「で!? どういう事なのこれわっ!!」
悲鳴の様な怒号が轟き、それでも走る事を止めないマディンは隣で涼しい顔をしているベルベットにそう聞いた。だが帰ってきた答えは顔と同じく疲れを知らぬ物。
「さぁ。でもブラックドラゴンがこんなに居るとは思わなかったけどねぇ」
「呑気に言うなっ!!」
ベルベットの言う通り、後方にはブラックドラゴンが様々な魔導系を組み上げながら飛んでくるのが見えるだろう。そちらを振り向く気がないので今どの程度の数が自分たちを追っているのかは分からない。だが確かに言える事は、たった一週間、漆黒の山脈に着く前。ガ・ルーン皇国の領地内でこんな強いモンスターとやり合う羽目になるとは思わなかった。
少なくとも、そんな話は聞いていなかった筈だ。今は丁度左側を見下ろせる場所があれば分かる大陸一の歓楽街レクトで仕入れた情報によれば、たまに魔族がうろつく程度でそれ程危険な山ではないと話しにあった。そのたまに魔族が居る程度の森ならアルフェイザ領地内でもごく当たり前にあったので別段気にも止めなかったが、まるで集落があるかの様にブラックドラゴンの群はそこに居たのだ。
そして理由も分からず、今は襲われていると言う事。ブラックドラゴンの子供を襲ったや、テリトリーに侵入し危害を加えようとしたのなら理由も分かるが、向こうから勝手に群で押し寄せて来たのである。理不尽な事この上ないだろう。
特に、竜族をよく知るマディンから言わせれば。
「ねぇ。
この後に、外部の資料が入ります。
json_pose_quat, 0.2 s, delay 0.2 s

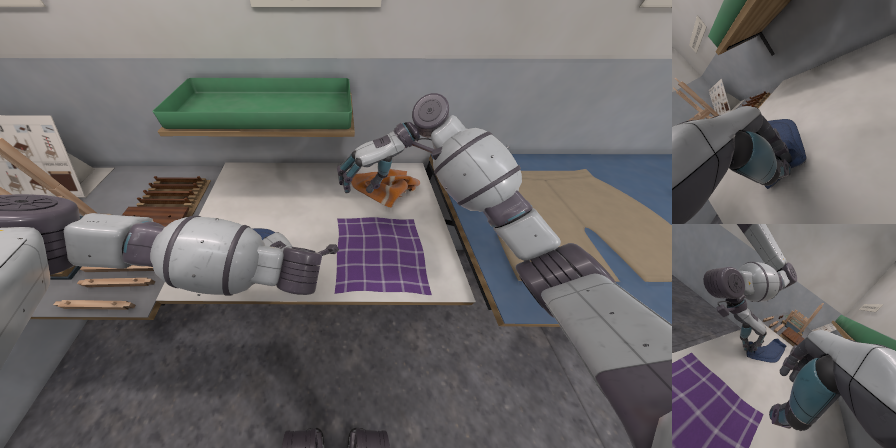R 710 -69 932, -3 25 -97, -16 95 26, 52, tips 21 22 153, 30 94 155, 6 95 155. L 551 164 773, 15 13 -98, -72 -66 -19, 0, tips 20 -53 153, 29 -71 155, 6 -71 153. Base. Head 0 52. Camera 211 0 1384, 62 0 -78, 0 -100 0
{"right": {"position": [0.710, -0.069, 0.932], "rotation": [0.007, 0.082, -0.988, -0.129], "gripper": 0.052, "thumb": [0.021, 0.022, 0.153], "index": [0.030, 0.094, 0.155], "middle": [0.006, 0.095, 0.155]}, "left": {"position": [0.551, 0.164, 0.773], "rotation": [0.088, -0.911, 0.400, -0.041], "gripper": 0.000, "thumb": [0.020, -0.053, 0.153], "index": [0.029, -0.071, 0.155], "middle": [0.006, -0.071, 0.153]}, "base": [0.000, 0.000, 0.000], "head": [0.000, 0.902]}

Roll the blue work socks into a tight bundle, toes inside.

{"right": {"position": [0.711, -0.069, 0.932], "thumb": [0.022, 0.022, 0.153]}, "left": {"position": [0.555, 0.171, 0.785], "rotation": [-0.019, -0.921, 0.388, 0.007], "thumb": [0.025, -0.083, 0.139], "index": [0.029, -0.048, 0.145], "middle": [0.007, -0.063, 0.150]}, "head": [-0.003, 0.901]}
あれ、やっちゃって良いのかしらね」
だがベルベットは何時までも逃げている事に飽きたのか。そもそも全力を出して走っている様には思えないそぶりだ。それを考えればハツ国まで走った時もさして本気ではなかった事が伺え、実力は恩師の統一郎が言った通り、自分より上なのだろう。だがストレスが堪る一方な理由はどうやら道無き道が理由の様で、獣道でさえないそこをドラゴンキラーで切り開きながら走るのが言葉通り面倒になっただけ。
「絶対ダメだかんねっ! そもそも理由もなく黒竜達が人を襲う事は無いんだからっ!!」
「理由を探す為に逃げ回るのも良いんだけどね。このまま行ったら・・・」
だが次の刹那、ベルベットの言葉の最後が聞こえなくなったのは、視界が一瞬にして森から空へと変わり、まるで落ちている様な感覚。否、事実、真っ逆様に落ちてしまったが為。
「い、やぁぁぁぁぁ!!!」
そして今度こそ正真正銘の悲鳴を上げながらマディンは崖の下へと落ちていった。